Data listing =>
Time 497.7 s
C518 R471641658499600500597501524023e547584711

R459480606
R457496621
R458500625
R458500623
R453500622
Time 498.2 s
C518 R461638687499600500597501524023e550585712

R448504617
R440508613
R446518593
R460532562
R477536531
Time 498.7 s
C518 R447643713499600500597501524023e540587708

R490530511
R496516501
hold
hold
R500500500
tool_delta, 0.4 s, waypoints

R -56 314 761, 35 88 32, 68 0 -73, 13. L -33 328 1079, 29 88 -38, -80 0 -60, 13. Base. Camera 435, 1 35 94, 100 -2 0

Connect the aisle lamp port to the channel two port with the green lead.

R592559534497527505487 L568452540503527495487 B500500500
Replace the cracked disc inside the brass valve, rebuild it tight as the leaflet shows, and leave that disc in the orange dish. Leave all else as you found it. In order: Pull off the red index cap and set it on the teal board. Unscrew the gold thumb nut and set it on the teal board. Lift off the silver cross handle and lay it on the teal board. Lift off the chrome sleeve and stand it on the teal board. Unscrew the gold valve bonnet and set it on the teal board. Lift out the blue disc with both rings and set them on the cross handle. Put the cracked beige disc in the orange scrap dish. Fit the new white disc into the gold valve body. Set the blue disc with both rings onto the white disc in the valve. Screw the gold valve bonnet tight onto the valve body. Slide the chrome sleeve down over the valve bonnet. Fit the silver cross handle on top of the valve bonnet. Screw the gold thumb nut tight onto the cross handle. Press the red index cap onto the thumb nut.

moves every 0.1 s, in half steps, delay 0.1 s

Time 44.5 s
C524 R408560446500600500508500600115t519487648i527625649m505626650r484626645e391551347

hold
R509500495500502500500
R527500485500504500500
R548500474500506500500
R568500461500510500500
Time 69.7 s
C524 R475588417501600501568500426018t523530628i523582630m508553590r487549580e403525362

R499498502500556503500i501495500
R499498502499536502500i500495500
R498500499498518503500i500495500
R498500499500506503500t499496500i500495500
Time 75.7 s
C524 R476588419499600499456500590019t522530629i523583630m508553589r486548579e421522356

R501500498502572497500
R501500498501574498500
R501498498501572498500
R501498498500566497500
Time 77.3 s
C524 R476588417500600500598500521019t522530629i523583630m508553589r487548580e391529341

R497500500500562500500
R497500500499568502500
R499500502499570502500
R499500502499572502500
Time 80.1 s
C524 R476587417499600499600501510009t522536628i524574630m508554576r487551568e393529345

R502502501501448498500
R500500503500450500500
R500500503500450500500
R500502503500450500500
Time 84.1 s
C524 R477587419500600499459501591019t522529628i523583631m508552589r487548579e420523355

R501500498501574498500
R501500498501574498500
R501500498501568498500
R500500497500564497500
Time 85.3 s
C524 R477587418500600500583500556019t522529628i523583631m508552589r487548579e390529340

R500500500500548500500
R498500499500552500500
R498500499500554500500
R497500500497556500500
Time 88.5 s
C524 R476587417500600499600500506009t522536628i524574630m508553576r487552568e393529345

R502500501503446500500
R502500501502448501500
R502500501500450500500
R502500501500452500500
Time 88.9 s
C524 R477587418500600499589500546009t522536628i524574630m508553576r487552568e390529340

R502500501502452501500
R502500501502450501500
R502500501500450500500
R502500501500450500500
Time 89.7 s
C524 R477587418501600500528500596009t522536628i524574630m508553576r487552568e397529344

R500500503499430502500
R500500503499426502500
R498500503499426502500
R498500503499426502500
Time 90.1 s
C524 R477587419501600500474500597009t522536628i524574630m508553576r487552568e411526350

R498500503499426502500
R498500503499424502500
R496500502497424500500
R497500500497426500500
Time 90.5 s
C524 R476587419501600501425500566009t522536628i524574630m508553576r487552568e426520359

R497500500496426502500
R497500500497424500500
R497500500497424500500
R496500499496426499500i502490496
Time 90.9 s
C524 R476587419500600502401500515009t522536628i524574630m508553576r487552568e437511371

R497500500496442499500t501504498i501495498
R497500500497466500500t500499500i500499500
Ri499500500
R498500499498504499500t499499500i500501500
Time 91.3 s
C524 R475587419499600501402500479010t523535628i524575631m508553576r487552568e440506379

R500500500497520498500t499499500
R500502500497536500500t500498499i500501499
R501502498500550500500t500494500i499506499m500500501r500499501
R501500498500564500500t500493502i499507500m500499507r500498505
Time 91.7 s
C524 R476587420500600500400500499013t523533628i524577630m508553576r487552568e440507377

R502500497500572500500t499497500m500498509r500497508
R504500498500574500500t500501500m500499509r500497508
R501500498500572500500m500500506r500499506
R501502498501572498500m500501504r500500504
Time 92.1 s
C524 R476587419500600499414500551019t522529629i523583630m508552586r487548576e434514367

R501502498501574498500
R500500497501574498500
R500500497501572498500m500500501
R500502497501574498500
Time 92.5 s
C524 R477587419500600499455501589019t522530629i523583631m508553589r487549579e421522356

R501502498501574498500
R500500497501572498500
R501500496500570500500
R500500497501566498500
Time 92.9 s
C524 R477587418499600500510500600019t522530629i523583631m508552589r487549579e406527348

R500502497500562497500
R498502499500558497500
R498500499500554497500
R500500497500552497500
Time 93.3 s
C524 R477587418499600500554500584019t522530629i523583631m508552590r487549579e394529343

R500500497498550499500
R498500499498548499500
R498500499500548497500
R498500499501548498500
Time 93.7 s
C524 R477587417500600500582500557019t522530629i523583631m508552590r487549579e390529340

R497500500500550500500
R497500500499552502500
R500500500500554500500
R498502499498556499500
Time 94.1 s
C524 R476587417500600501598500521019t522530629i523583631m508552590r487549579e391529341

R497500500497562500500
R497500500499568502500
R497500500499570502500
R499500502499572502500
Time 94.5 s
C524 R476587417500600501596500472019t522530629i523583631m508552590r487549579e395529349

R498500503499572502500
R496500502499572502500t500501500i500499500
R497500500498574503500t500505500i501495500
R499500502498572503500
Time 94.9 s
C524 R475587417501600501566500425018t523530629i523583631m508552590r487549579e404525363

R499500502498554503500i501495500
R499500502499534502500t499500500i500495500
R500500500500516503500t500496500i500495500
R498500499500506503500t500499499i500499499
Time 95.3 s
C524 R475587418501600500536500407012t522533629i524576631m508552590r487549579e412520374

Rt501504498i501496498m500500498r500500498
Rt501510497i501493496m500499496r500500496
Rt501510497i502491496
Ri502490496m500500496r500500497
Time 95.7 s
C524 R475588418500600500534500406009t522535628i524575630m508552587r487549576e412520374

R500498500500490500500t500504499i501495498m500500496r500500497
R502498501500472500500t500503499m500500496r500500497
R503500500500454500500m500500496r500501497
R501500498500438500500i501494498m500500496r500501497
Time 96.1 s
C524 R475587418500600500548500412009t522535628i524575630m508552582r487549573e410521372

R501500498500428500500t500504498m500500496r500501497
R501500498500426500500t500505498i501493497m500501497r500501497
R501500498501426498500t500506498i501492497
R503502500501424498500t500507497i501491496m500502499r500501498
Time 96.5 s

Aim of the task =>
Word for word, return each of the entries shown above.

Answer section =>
Time 497.7 s
C518 R471641658499600500597501524023e547584711

R459480606
R457496621
R458500625
R458500623
R453500622
Time 498.2 s
C518 R461638687499600500597501524023e550585712

R448504617
R440508613
R446518593
R460532562
R477536531
Time 498.7 s
C518 R447643713499600500597501524023e540587708

R490530511
R496516501
hold
hold
R500500500
tool_delta, 0.4 s, waypoints

R -56 314 761, 35 88 32, 68 0 -73, 13. L -33 328 1079, 29 88 -38, -80 0 -60, 13. Base. Camera 435, 1 35 94, 100 -2 0

Connect the aisle lamp port to the channel two port with the green lead.

R592559534497527505487 L568452540503527495487 B500500500
Replace the cracked disc inside the brass valve, rebuild it tight as the leaflet shows, and leave that disc in the orange dish. Leave all else as you found it. In order: Pull off the red index cap and set it on the teal board. Unscrew the gold thumb nut and set it on the teal board. Lift off the silver cross handle and lay it on the teal board. Lift off the chrome sleeve and stand it on the teal board. Unscrew the gold valve bonnet and set it on the teal board. Lift out the blue disc with both rings and set them on the cross handle. Put the cracked beige disc in the orange scrap dish. Fit the new white disc into the gold valve body. Set the blue disc with both rings onto the white disc in the valve. Screw the gold valve bonnet tight onto the valve body. Slide the chrome sleeve down over the valve bonnet. Fit the silver cross handle on top of the valve bonnet. Screw the gold thumb nut tight onto the cross handle. Press the red index cap onto the thumb nut.

moves every 0.1 s, in half steps, delay 0.1 s

Time 44.5 s
C524 R408560446500600500508500600115t519487648i527625649m505626650r484626645e391551347

hold
R509500495500502500500
R527500485500504500500
R548500474500506500500
R568500461500510500500
Time 69.7 s
C524 R475588417501600501568500426018t523530628i523582630m508553590r487549580e403525362

R499498502500556503500i501495500
R499498502499536502500i500495500
R498500499498518503500i500495500
R498500499500506503500t499496500i500495500
Time 75.7 s
C524 R476588419499600499456500590019t522530629i523583630m508553589r486548579e421522356

R501500498502572497500
R501500498501574498500
R501498498501572498500
R501498498500566497500
Time 77.3 s
C524 R476588417500600500598500521019t522530629i523583630m508553589r487548580e391529341

R497500500500562500500
R497500500499568502500
R499500502499570502500
R499500502499572502500
Time 80.1 s
C524 R476587417499600499600501510009t522536628i524574630m508554576r487551568e393529345

R502502501501448498500
R500500503500450500500
R500500503500450500500
R500502503500450500500
Time 84.1 s
C524 R477587419500600499459501591019t522529628i523583631m508552589r487548579e420523355

R501500498501574498500
R501500498501574498500
R501500498501568498500
R500500497500564497500
Time 85.3 s
C524 R477587418500600500583500556019t522529628i523583631m508552589r487548579e390529340

R500500500500548500500
R498500499500552500500
R498500499500554500500
R497500500497556500500
Time 88.5 s
C524 R476587417500600499600500506009t522536628i524574630m508553576r487552568e393529345

R502500501503446500500
R502500501502448501500
R502500501500450500500
R502500501500452500500
Time 88.9 s
C524 R477587418500600499589500546009t522536628i524574630m508553576r487552568e390529340

R502500501502452501500
R502500501502450501500
R502500501500450500500
R502500501500450500500
Time 89.7 s
C524 R477587418501600500528500596009t522536628i524574630m508553576r487552568e397529344

R500500503499430502500
R500500503499426502500
R498500503499426502500
R498500503499426502500
Time 90.1 s
C524 R477587419501600500474500597009t522536628i524574630m508553576r487552568e411526350

R498500503499426502500
R498500503499424502500
R496500502497424500500
R497500500497426500500
Time 90.5 s
C524 R476587419501600501425500566009t522536628i524574630m508553576r487552568e426520359

R497500500496426502500
R497500500497424500500
R497500500497424500500
R496500499496426499500i502490496
Time 90.9 s
C524 R476587419500600502401500515009t522536628i524574630m508553576r487552568e437511371

R497500500496442499500t501504498i501495498
R497500500497466500500t500499500i500499500
Ri499500500
R498500499498504499500t499499500i500501500
Time 91.3 s
C524 R475587419499600501402500479010t523535628i524575631m508553576r487552568e440506379

R500500500497520498500t499499500
R500502500497536500500t500498499i500501499
R501502498500550500500t500494500i499506499m500500501r500499501
R501500498500564500500t500493502i499507500m500499507r500498505
Time 91.7 s
C524 R476587420500600500400500499013t523533628i524577630m508553576r487552568e440507377

R502500497500572500500t499497500m500498509r500497508
R504500498500574500500t500501500m500499509r500497508
R501500498500572500500m500500506r500499506
R501502498501572498500m500501504r500500504
Time 92.1 s
C524 R476587419500600499414500551019t522529629i523583630m508552586r487548576e434514367

R501502498501574498500
R500500497501574498500
R500500497501572498500m500500501
R500502497501574498500
Time 92.5 s
C524 R477587419500600499455501589019t522530629i523583631m508553589r487549579e421522356

R501502498501574498500
R500500497501572498500
R501500496500570500500
R500500497501566498500
Time 92.9 s
C524 R477587418499600500510500600019t522530629i523583631m508552589r487549579e406527348

R500502497500562497500
R498502499500558497500
R498500499500554497500
R500500497500552497500
Time 93.3 s
C524 R477587418499600500554500584019t522530629i523583631m508552590r487549579e394529343

R500500497498550499500
R498500499498548499500
R498500499500548497500
R498500499501548498500
Time 93.7 s
C524 R477587417500600500582500557019t522530629i523583631m508552590r487549579e390529340

R497500500500550500500
R497500500499552502500
R500500500500554500500
R498502499498556499500
Time 94.1 s
C524 R476587417500600501598500521019t522530629i523583631m508552590r487549579e391529341

R497500500497562500500
R497500500499568502500
R497500500499570502500
R499500502499572502500
Time 94.5 s
C524 R476587417500600501596500472019t522530629i523583631m508552590r487549579e395529349

R498500503499572502500
R496500502499572502500t500501500i500499500
R497500500498574503500t500505500i501495500
R499500502498572503500
Time 94.9 s
C524 R475587417501600501566500425018t523530629i523583631m508552590r487549579e404525363

R499500502498554503500i501495500
R499500502499534502500t499500500i500495500
R500500500500516503500t500496500i500495500
R498500499500506503500t500499499i500499499
Time 95.3 s
C524 R475587418501600500536500407012t522533629i524576631m508552590r487549579e412520374

Rt501504498i501496498m500500498r500500498
Rt501510497i501493496m500499496r500500496
Rt501510497i502491496
Ri502490496m500500496r500500497
Time 95.7 s
C524 R475588418500600500534500406009t522535628i524575630m508552587r487549576e412520374

R500498500500490500500t500504499i501495498m500500496r500500497
R502498501500472500500t500503499m500500496r500500497
R503500500500454500500m500500496r500501497
R501500498500438500500i501494498m500500496r500501497
Time 96.1 s
C524 R475587418500600500548500412009t522535628i524575630m508552582r487549573e410521372

R501500498500428500500t500504498m500500496r500501497
R501500498500426500500t500505498i501493497m500501497r500501497
R501500498501426498500t500506498i501492497
R503502500501424498500t500507497i501491496m500502499r500501498
Time 96.5 s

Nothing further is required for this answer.